Classes resumed two days later. But the funereal mood had emptied the campus, and the lecture halls were less than half full. The energy and anxiety that typically marked final exams were absent. Professors set aside lesson plans and mundane exam prep to address the existential questions. In a business class that had included three of the players, the instructor showed a film about the fear of the unknown. Faculty called for the cancellation of finals. But it didn’t matter. Many students had already left, skipping classes to go home to their families. An economics professor compared the campus to a morgue.
“There’s a feeling of death here,” one student said. “I think we should get away as quickly as possible and try to begin again after the holidays.”

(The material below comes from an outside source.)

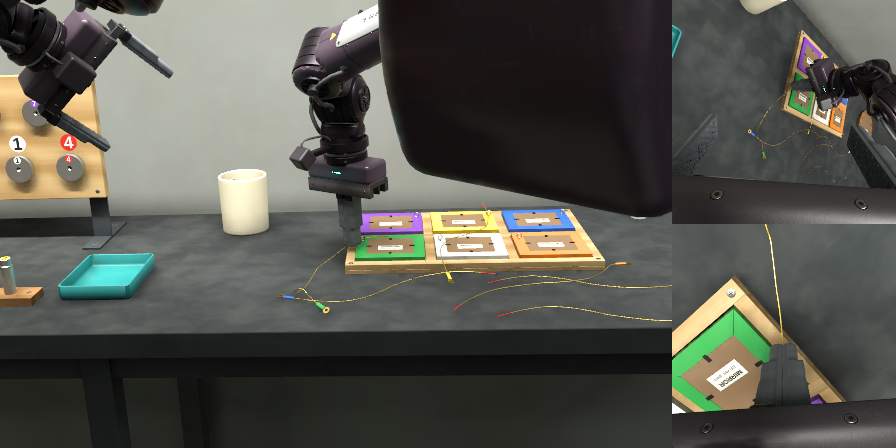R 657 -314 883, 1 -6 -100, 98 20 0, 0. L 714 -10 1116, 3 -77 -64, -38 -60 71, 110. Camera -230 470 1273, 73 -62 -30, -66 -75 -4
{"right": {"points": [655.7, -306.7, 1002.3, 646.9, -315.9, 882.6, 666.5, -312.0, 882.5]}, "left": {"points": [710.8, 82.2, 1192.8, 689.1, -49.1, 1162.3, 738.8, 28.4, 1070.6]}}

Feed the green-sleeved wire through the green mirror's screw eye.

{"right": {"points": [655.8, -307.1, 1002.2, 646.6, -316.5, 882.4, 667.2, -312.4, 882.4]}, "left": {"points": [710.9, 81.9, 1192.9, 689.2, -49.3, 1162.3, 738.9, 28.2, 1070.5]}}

The hearse carrying Mike Duff’s body slowly made its way through the narrow streets of Eldorado on a bright Friday afternoon, passing shuttered businesses and flags flying at half-staff, past the town drugstore, not far from the outdoor court where he’d played in the summer. Finally, it pulled up to the gymnasium where the most memorable moments of his brief life had unfolded. This is where he dropped thirty-seven on Metropolis High School, breaking Eldorado’s season scoring record the night Joe B. Hall came to town. This is where he’d signed autographs for the elementary school kids, where everyone in the city came to see his wondrous skills and speculate on where they might take him someday. Friends carried his casket inside and placed it along the sideline, near midcourt. It was 1:00 p.m., an hour before the funeral, and already nearly three thousand people filled the stands, a great cross section of family and friends, coaches and players from other schools, and mourners who only knew Mike and Kevin from the newspapers. Kevin’s casket arrived a half hour later, carried by former Eldorado High School teammates. The Duff and Kingston families sat in folding chairs on the court, near the caskets, each of which was decorated with vases of flowers, wreaths of chrysanthemums, and a basketball. Players from the current Eldorado team, dressed in purple and gold jackets, sat behind the families. At midcourt, Ernie Simpson sat stone-faced next to Bob Brown, who wept throughout the service. Children who once sat on the gym floor to watch Kevin and Mike play, took seats in the stands, fidgeting in their church clothes, sad and confused.